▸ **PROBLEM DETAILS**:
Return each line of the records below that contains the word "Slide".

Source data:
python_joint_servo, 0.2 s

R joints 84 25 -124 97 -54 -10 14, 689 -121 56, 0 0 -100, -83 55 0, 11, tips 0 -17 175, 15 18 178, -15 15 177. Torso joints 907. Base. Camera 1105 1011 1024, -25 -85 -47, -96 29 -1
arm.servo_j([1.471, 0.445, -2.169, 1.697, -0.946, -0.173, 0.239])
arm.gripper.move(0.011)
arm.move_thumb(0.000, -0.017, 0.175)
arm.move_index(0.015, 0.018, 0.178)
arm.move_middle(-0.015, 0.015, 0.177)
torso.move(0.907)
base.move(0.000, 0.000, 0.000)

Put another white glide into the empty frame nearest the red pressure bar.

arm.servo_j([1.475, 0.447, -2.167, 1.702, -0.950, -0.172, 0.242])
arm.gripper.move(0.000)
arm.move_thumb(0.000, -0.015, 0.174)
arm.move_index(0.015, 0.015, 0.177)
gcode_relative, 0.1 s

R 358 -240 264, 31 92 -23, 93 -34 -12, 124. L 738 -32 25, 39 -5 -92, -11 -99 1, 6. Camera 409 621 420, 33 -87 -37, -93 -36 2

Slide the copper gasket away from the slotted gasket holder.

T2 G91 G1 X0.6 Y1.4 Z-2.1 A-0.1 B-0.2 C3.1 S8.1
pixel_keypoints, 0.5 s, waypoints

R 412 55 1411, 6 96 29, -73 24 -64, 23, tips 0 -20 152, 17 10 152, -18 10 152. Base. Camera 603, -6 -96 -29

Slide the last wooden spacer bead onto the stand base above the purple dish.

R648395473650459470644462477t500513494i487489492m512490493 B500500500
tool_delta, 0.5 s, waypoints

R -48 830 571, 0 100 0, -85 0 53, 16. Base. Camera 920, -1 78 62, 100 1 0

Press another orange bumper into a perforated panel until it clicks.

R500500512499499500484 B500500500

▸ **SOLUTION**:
Slide the copper gasket away from the slotted gasket holder.
Slide the last wooden spacer bead onto the stand base above the purple dish.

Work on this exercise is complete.